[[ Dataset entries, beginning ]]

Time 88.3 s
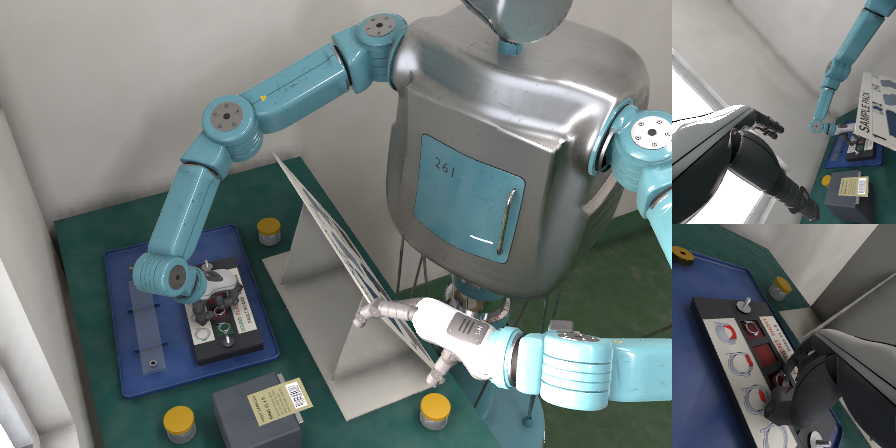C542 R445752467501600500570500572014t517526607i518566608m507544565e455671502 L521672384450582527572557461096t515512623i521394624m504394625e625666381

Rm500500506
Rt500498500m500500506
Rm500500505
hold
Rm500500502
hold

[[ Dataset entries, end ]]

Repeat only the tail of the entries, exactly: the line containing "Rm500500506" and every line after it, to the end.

Rm500500506
Rt500498500m500500506
Rm500500505
hold
Rm500500502
hold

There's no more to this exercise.